Granjeros y comerciantes estaban codo con codo presenciando el interrogatorio de Cotton. Miller, que se toqueteaba el sombrero, se inclinó hacia delante y le susurró algo al oído a Goode. Éste asintió, miró a Eugene, sonrió y volvió a asentir.
– Bueno, supongamos -continuó Cotton- que Jimmy estuviera cerca de la carga de dinamita cuando estalló. Podría haber lanzado su cuerpo muy lejos, ¿verdad?
– Si estaba cerca, seguro.
– Pero su cadáver estaba más allá de la segunda curva…
Goode se puso en pie.
– Eso es fácil de explicar.
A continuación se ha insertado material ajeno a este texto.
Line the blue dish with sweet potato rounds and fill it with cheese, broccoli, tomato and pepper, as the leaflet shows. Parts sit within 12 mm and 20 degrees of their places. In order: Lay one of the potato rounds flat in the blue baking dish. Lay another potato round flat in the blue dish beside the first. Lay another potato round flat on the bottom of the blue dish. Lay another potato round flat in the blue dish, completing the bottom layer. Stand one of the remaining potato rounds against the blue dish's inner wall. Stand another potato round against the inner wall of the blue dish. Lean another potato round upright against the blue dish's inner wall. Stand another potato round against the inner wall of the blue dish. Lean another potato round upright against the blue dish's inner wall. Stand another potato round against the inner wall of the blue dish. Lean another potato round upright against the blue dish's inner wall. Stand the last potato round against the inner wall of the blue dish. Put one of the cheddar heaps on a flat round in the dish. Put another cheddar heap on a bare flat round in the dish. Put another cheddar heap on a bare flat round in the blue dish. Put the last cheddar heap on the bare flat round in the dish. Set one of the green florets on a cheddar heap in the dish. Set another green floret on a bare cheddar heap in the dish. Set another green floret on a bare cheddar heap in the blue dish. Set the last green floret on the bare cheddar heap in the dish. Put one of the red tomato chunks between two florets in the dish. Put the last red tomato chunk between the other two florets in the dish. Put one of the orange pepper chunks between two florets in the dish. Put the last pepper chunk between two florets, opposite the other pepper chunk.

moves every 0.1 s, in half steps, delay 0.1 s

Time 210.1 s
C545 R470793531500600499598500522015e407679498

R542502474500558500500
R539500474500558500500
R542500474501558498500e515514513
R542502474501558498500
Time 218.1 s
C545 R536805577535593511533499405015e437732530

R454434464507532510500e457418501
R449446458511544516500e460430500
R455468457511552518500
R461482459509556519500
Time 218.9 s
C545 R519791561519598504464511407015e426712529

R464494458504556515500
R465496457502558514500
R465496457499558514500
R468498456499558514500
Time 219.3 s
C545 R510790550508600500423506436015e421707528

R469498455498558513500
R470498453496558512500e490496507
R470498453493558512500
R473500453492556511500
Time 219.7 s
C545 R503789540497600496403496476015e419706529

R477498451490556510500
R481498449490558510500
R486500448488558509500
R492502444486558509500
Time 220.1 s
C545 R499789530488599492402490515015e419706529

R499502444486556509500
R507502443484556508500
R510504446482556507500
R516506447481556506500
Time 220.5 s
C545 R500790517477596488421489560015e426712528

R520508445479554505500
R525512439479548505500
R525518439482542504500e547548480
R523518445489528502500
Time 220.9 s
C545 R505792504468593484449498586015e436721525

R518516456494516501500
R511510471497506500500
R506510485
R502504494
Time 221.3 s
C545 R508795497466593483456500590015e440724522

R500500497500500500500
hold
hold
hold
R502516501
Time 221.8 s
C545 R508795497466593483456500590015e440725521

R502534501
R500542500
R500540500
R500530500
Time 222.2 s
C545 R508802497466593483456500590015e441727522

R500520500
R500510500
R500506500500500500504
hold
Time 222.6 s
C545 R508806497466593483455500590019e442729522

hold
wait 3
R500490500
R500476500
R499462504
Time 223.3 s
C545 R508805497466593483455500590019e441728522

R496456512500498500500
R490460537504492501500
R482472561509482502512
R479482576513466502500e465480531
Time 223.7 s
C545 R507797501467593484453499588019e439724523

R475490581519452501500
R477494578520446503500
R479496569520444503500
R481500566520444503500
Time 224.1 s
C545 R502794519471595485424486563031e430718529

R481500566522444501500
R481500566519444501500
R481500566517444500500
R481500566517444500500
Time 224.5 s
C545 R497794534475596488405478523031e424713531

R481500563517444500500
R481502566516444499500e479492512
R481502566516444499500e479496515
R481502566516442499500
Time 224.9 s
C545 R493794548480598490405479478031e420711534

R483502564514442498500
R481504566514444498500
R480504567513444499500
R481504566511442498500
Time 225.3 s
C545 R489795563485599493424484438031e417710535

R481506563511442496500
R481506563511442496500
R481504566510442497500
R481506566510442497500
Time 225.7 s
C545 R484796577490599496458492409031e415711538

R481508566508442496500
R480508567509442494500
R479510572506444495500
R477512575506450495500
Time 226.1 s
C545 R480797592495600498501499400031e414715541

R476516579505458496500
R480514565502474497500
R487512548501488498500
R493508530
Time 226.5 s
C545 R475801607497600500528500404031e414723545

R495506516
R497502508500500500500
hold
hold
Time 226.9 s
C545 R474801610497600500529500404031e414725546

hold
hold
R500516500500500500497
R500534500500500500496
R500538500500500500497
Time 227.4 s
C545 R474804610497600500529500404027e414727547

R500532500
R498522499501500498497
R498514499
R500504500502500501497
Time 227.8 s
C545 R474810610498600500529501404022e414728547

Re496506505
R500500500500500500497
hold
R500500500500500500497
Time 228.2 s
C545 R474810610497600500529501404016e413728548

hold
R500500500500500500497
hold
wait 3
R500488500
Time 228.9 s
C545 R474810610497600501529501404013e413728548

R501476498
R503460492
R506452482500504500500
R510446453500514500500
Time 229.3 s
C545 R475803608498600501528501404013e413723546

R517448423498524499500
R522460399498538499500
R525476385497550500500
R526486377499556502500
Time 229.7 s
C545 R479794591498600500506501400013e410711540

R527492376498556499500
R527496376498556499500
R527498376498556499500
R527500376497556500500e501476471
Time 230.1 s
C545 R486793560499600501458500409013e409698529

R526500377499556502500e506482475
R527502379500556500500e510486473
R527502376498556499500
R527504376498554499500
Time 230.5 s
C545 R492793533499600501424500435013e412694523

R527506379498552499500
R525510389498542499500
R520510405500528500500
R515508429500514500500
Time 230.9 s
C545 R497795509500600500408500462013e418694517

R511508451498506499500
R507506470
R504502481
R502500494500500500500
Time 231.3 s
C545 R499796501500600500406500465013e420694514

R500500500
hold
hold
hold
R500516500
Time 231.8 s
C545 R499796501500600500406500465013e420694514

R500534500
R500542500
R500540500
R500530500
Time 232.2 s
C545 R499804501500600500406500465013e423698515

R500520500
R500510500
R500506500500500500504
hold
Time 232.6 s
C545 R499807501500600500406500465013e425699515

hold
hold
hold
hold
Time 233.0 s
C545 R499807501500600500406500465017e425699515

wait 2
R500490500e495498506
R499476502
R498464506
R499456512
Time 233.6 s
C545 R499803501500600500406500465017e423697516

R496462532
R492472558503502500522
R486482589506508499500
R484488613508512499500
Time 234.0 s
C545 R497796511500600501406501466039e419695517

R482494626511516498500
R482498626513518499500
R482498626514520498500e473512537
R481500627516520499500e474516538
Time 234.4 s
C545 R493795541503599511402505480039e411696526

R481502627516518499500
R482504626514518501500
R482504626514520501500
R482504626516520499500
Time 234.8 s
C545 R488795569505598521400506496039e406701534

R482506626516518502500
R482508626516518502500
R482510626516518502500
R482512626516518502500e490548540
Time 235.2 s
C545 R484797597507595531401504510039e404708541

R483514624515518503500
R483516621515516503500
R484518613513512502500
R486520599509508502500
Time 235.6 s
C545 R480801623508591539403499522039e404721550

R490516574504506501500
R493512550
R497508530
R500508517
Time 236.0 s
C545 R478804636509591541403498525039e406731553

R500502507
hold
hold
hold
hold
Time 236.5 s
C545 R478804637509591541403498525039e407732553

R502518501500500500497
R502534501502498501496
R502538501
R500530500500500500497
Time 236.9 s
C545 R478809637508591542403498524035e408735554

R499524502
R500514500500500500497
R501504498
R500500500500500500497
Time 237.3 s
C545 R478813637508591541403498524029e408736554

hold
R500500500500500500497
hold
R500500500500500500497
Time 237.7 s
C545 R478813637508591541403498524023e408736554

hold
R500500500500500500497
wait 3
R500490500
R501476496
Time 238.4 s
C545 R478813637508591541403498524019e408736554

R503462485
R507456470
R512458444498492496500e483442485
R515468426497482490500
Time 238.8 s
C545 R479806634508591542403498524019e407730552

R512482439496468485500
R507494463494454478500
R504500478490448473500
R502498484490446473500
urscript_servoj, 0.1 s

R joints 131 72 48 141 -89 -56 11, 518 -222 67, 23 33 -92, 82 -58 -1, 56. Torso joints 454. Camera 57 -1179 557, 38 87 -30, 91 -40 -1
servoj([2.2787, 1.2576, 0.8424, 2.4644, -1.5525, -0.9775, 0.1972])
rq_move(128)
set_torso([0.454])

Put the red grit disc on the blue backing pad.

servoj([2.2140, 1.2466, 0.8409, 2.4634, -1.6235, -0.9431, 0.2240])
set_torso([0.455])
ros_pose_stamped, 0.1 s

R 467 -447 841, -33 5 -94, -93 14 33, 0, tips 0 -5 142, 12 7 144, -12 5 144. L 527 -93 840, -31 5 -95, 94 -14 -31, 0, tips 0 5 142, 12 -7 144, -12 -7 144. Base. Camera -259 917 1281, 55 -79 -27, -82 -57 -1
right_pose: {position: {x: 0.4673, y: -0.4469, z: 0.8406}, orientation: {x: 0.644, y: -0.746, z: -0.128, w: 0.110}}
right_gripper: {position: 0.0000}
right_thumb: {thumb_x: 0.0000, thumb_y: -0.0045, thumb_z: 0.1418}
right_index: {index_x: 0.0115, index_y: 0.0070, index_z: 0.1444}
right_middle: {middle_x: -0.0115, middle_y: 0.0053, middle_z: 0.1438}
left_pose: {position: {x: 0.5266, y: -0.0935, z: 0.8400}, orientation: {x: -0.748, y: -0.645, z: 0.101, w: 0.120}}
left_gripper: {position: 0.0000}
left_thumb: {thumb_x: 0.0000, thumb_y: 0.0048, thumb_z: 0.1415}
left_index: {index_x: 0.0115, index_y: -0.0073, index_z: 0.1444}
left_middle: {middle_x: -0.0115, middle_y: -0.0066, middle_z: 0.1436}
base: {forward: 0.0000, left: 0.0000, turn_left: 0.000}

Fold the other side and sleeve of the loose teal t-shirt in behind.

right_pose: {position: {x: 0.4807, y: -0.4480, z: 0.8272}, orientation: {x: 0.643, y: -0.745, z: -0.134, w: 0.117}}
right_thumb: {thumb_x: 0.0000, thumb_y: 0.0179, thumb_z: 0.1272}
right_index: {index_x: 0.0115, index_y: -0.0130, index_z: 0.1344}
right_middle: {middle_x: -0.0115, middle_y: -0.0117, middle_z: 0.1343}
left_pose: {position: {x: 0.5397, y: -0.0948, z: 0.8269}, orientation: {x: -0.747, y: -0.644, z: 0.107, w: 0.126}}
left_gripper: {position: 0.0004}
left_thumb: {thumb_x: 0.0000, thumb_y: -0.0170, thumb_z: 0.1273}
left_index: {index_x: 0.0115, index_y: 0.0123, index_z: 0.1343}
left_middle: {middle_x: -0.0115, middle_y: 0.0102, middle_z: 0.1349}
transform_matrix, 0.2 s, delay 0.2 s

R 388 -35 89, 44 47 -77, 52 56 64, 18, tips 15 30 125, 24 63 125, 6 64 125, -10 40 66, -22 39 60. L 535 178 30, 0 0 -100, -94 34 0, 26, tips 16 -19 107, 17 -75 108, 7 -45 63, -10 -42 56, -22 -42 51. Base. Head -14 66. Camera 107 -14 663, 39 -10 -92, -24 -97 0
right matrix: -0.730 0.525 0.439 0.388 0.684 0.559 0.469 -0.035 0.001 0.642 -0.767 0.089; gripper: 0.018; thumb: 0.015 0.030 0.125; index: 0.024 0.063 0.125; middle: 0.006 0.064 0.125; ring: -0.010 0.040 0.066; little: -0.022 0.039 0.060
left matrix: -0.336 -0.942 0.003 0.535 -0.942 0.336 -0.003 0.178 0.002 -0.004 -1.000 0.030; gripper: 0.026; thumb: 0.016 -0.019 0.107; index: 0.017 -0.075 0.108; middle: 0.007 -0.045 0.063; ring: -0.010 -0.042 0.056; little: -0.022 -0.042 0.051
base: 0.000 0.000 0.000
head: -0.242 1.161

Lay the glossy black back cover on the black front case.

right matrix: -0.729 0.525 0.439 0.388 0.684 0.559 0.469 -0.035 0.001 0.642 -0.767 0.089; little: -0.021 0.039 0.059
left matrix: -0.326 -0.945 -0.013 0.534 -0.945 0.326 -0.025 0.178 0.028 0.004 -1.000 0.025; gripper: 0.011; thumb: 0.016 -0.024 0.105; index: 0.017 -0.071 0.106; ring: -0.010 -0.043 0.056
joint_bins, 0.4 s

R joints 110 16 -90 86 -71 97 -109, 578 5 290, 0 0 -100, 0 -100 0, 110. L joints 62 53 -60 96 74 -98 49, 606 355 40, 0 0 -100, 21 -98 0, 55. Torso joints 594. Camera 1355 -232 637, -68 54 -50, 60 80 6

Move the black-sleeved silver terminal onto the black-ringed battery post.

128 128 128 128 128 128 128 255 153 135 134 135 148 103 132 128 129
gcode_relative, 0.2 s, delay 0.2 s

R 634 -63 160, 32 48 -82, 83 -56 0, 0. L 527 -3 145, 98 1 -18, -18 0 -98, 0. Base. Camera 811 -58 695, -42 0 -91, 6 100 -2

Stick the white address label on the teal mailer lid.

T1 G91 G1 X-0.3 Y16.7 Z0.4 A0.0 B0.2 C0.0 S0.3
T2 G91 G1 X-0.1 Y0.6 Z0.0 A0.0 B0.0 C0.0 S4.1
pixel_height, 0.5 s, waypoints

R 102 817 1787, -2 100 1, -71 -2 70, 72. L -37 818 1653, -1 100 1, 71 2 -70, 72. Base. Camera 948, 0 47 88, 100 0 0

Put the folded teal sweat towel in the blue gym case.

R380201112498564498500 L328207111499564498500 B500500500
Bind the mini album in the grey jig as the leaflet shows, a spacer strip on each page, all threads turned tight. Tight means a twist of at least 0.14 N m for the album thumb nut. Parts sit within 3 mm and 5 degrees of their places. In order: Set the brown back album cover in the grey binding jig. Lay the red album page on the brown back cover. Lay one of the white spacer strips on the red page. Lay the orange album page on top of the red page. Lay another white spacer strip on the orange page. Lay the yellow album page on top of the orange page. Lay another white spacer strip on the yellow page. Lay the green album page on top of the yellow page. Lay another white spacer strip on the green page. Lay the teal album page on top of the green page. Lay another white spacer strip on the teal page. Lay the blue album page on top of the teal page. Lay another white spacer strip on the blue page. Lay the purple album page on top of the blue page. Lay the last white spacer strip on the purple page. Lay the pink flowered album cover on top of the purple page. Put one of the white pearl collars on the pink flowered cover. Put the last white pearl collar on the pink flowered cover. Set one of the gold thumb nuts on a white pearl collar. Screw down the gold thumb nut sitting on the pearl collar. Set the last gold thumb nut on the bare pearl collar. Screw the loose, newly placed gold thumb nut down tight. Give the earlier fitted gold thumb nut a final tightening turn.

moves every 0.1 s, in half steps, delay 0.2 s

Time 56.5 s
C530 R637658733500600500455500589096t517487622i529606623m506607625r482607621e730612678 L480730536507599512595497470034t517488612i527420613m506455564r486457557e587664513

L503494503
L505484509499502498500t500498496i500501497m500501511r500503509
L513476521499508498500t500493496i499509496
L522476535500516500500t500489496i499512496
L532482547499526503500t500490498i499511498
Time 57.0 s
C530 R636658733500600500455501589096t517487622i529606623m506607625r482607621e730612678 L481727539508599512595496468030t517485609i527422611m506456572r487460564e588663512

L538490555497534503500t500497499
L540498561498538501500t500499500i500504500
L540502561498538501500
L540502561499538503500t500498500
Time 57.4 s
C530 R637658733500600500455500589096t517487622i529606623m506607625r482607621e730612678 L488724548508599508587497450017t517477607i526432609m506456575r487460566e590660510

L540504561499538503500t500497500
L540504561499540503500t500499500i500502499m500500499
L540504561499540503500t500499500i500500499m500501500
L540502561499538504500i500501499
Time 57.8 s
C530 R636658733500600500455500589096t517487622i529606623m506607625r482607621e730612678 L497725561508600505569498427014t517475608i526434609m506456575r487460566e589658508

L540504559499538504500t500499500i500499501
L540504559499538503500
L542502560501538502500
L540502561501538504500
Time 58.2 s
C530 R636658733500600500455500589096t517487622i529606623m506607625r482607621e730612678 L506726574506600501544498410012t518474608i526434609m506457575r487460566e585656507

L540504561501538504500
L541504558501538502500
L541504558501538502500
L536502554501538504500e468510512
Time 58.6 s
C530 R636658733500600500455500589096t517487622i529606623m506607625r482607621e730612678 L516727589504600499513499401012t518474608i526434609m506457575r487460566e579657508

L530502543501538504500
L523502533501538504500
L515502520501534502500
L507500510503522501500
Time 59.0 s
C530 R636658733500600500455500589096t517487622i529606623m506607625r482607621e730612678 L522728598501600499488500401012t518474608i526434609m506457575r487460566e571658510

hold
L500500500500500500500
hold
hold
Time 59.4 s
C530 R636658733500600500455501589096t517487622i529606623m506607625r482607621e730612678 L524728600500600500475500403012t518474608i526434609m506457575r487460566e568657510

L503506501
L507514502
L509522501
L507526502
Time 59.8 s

La explosión de la dinamita pudo lanzar al muchacho más allá de la segunda curva.
Cotton miró al jurado.
– No alcanzo a entender cómo un cuerpo lanzado por
los aires puede sortear una curva de noventa grados y seguir volando antes de caer. A no ser que el señor Goode sostenga que Jimmy Skinner tuviera la capacidad de volar.
Se oyeron varias risas entre el público. Atkins se retrepó en el asiento pero no golpeó con el mazo para pedir orden en la sala.
– Prosiga, Cotton. Esto se está poniendo interesante.
– Eugene, ¿recuerdas haberte sentido mal cuando estabas en la mina aquel día?
Eugene caviló al respecto.
– Es difícil de recordar. Quizás un poco de dolor de cabeza.
– De acuerdo. Según tu opinión de experto, ¿es posible que la explosión de dinamita por sí sola hiciera que el cuerpo de Jimmy Skinner acabara donde acabó?
Eugene lanzó una mirada al jurado y se tomó su tiempo para mirar a sus miembros uno por uno.
– ¡No, señor!
– Gracias, Eugene. No deseo formular más preguntas.
Goode se acercó y colocó las palmas de la mano en el banco de los testigos y se inclinó hacia Eugene.
– Muchacho, vives en casa de la señora Cardinal, ¿verdad?
Eugene se echó hacia atrás en el asiento con la mirada fija en el abogado.
– Sí, señor.
Goode dedicó una mirada mordaz al jurado.
– ¿Un hombre de color y una mujer blanca en la misma casa?
Cotton se puso en pie antes de que Goode terminara la pregunta.
– Señoría, no puede permitirle ese tipo de preguntas.
– Señor Goode -intervino Atkins-, de Richmond para abajo quizá formulen ese tipo de preguntas, pero no las voy a permitir en mi sala. Si tiene algo que preguntar al hombre sobre este caso, hágalo o de lo contrario permanezca sentado.